How to read an data.csv onto pandas dataframe df having ID as index column?
df = pd.read_csv('data.csv', index_col = 0)
how to extract count, mean, std, min 25%, … statistic information from pandas dataframe df ?
df.describe()
How to extract the column ‘z’ from df ?
df.loc[:, 'z']
use pandas method plot with no further parameter to plot a serie s?
s.plot()
What are the outputs of:
1. df.isna()
2. df.isna().sum()
3. df.isna().sum().sum()
what is the overall result after 3
how to get all raws from user Id 3292879998 as series, if the index col is user Id and dtype of this column ist Int64
df.loc[3292879998]
how to convert the index column of a pandas df from Float64 to Int64
df.index = df.index.astype(‘Int64’)
how to user lists of keys and values to generate a dict?
new_dict = dict(zip(key, values))
how to drop the first row of a pandas df if the index is NaN?
# Drop the first row df = df.drop(index=pd.NA)
how to count the number of atendents if antendent id is index column in a df?
len(df.index)
how to get all rows from df where gender not male or female
df.loc[~df['gender'].isin(['Male', 'Female'])]

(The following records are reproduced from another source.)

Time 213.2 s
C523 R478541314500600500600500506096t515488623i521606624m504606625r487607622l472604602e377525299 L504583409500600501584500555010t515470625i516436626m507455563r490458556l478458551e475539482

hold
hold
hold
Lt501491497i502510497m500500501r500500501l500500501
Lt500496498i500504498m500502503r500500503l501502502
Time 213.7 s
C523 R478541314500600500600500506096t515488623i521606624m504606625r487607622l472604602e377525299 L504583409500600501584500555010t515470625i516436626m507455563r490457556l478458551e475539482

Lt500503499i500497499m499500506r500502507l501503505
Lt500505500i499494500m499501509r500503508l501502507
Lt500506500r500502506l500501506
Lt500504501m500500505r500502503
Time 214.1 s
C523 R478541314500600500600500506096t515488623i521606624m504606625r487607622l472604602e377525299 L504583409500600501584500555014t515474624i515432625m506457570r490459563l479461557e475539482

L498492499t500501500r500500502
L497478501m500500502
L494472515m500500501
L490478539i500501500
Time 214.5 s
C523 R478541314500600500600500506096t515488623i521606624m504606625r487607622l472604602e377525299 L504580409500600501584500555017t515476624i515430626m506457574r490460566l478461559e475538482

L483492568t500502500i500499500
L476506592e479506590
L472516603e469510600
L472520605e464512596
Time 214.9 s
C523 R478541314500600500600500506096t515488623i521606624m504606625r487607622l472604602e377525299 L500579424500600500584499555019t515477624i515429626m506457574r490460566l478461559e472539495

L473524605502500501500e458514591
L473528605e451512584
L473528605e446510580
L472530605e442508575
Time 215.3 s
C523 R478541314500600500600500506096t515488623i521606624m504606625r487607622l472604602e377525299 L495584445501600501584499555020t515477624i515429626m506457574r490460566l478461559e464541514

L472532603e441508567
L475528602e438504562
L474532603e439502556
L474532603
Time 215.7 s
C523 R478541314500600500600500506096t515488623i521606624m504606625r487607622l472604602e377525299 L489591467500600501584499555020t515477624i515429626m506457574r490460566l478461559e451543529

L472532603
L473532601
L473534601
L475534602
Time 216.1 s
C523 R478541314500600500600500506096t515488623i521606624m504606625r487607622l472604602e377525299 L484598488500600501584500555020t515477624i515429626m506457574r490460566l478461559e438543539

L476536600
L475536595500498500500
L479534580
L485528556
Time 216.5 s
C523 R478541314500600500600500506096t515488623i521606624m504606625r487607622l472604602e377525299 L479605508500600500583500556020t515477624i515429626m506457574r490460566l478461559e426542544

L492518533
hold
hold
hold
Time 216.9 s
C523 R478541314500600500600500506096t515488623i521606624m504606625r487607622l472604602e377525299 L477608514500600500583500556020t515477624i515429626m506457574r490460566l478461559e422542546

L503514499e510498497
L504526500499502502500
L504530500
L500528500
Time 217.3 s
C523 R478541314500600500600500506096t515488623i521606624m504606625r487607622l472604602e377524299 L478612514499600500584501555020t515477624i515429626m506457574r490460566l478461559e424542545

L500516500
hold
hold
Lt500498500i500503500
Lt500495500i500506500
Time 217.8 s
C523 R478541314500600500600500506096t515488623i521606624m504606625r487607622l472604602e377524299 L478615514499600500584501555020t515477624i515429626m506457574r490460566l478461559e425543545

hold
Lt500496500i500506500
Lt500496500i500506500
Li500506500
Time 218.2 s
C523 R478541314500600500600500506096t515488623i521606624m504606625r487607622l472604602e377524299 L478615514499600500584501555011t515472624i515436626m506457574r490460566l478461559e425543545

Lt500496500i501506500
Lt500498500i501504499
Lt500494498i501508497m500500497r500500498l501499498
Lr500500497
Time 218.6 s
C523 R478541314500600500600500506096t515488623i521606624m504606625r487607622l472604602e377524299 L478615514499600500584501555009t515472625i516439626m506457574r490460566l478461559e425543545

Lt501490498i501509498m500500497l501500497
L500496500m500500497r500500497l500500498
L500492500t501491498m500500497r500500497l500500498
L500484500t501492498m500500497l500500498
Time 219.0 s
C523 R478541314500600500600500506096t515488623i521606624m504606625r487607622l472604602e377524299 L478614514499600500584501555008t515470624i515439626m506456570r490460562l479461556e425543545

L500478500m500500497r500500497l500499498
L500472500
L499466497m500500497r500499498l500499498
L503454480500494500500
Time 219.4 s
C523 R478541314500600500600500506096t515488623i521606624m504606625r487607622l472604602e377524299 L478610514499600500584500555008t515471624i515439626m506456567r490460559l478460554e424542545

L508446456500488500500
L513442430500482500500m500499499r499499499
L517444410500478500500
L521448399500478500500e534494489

how to substitute all cells where True with ‘no’ ?
df.replace(True, ‘no’, inplace=True)
how to select only col1 and col2 for df filtered with boolean condition bc?
df.loc[bc, ['col1', 'col2'] ]
how to count the rows of a df (or df selection)
df.shape[0]
count the number of rows for each different value of ‘location’ in df
df[‘location’].value_counts()
what does pd.cut do?
pandas.cut(x, bins) splits the Array or Serie x in bins categories. bins can also be a list specifying the bin edges
what does pd.qcut do?
pandas.qcut(x, q) It divides a dataset into quantiles, which are intervals with approximately the same number of observations.